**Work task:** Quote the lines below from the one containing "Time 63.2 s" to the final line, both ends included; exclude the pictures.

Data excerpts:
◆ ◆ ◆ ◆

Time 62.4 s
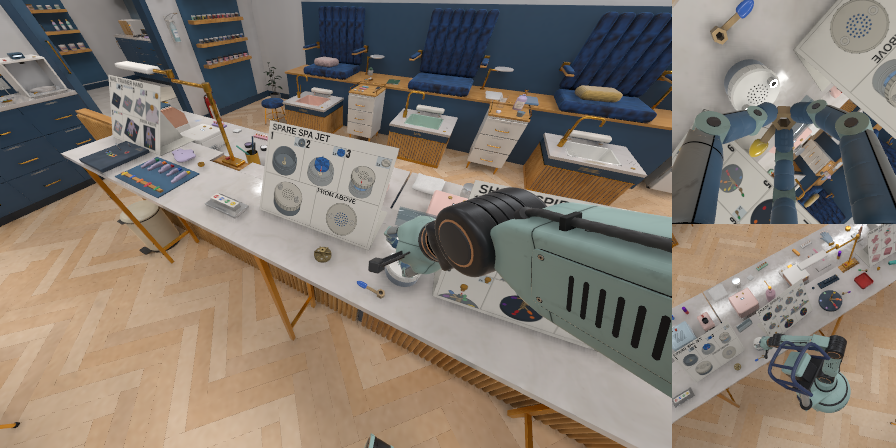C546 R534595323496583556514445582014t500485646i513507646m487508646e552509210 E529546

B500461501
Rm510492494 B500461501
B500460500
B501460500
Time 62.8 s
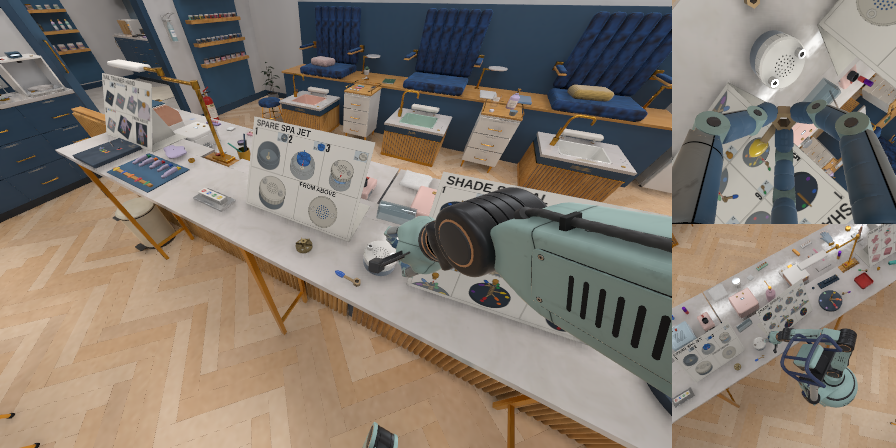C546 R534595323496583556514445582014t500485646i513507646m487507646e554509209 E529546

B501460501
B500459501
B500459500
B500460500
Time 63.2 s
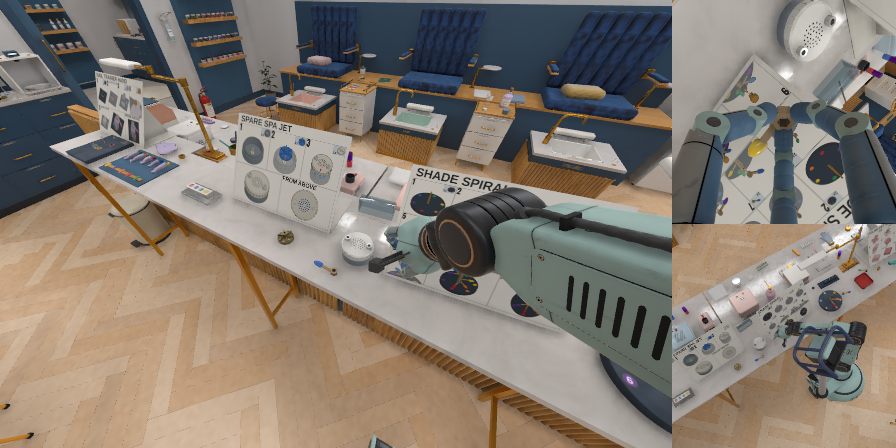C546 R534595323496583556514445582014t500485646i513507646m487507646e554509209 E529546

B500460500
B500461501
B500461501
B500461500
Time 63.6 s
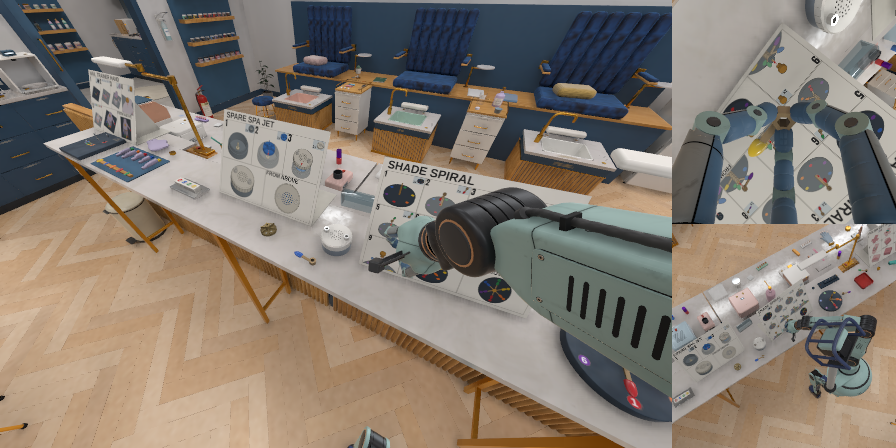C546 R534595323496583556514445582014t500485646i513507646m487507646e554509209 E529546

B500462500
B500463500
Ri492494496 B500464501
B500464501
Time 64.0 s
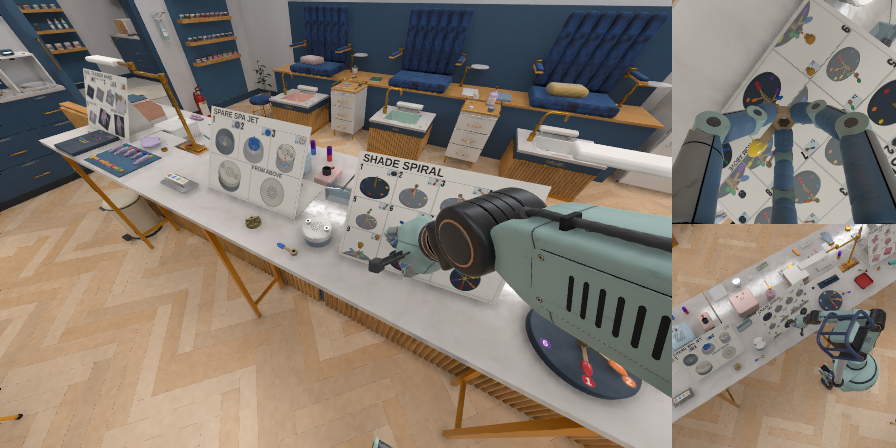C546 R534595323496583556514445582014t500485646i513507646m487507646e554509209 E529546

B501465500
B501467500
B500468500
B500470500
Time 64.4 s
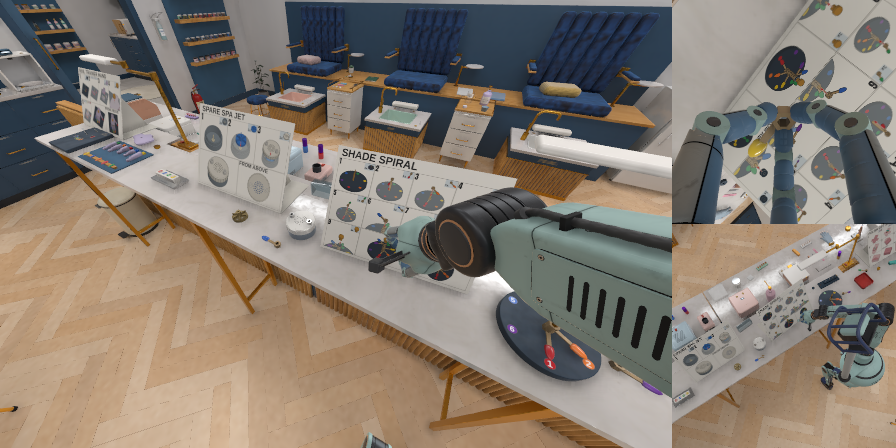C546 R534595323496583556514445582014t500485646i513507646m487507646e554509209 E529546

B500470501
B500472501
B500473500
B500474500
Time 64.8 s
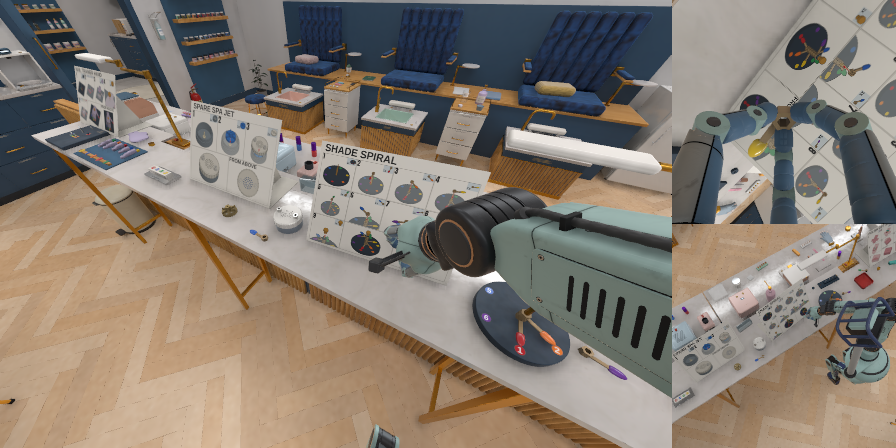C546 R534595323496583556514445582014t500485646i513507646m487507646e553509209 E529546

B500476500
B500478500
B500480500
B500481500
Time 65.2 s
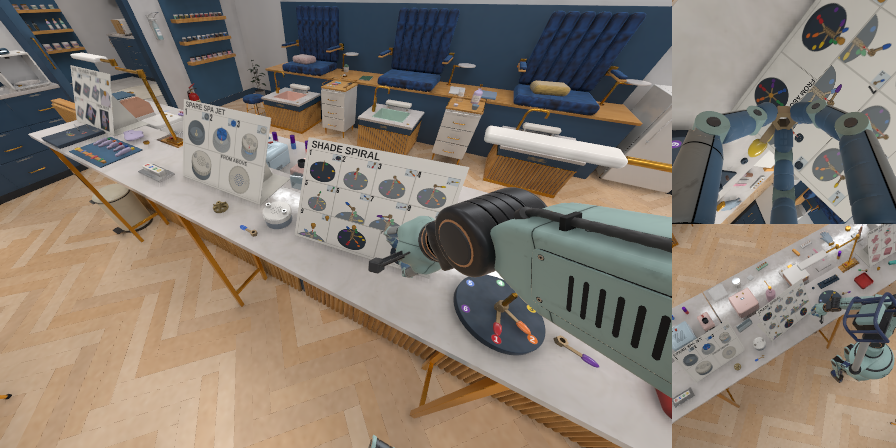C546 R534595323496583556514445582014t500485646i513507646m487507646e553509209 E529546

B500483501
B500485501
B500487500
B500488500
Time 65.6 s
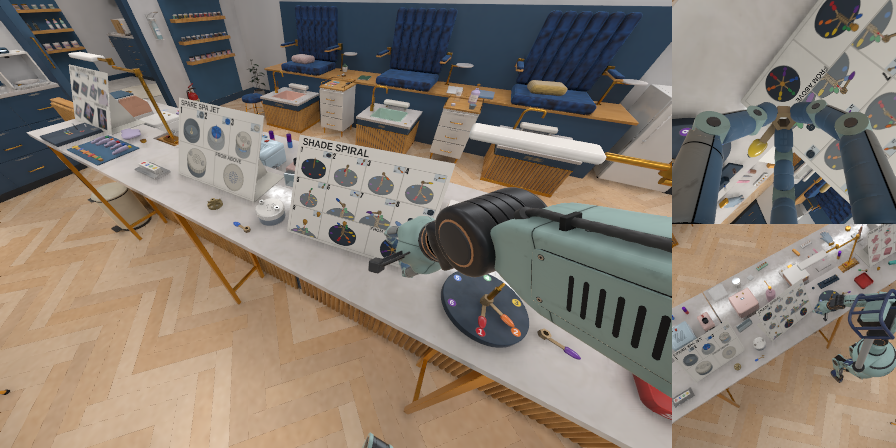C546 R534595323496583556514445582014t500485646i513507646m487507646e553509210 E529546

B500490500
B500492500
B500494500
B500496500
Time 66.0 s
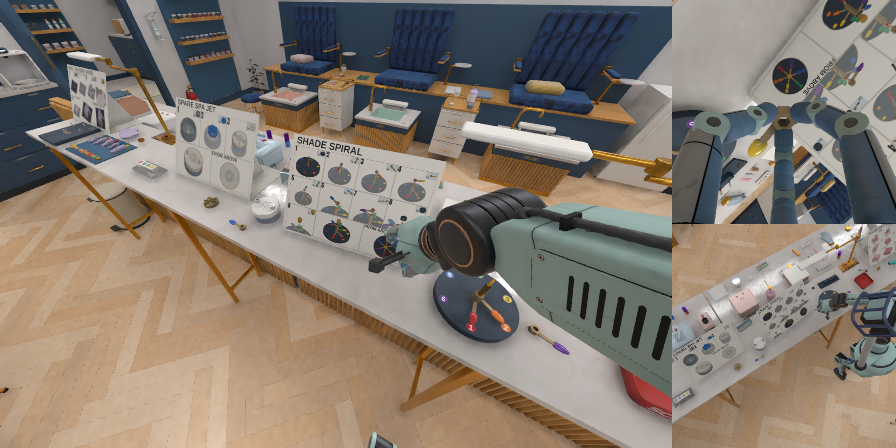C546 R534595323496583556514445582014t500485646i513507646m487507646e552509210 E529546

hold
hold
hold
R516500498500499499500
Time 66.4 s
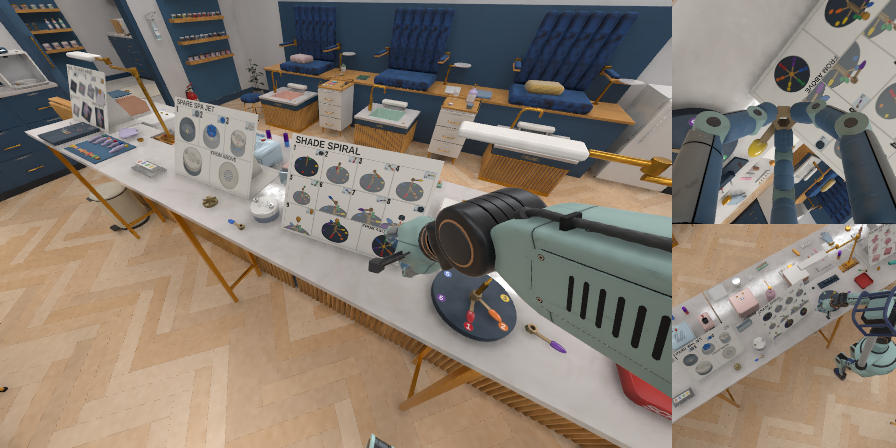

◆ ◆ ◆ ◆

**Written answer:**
Time 63.2 s
C546 R534595323496583556514445582014t500485646i513507646m487507646e554509209 E529546

B500460500
B500461501
B500461501
B500461500
Time 63.6 s
C546 R534595323496583556514445582014t500485646i513507646m487507646e554509209 E529546

B500462500
B500463500
Ri492494496 B500464501
B500464501
Time 64.0 s
C546 R534595323496583556514445582014t500485646i513507646m487507646e554509209 E529546

B501465500
B501467500
B500468500
B500470500
Time 64.4 s
C546 R534595323496583556514445582014t500485646i513507646m487507646e554509209 E529546

B500470501
B500472501
B500473500
B500474500
Time 64.8 s
C546 R534595323496583556514445582014t500485646i513507646m487507646e553509209 E529546

B500476500
B500478500
B500480500
B500481500
Time 65.2 s
C546 R534595323496583556514445582014t500485646i513507646m487507646e553509209 E529546

B500483501
B500485501
B500487500
B500488500
Time 65.6 s
C546 R534595323496583556514445582014t500485646i513507646m487507646e553509210 E529546

B500490500
B500492500
B500494500
B500496500
Time 66.0 s
C546 R534595323496583556514445582014t500485646i513507646m487507646e552509210 E529546

hold
hold
hold
R516500498500499499500
Time 66.4 s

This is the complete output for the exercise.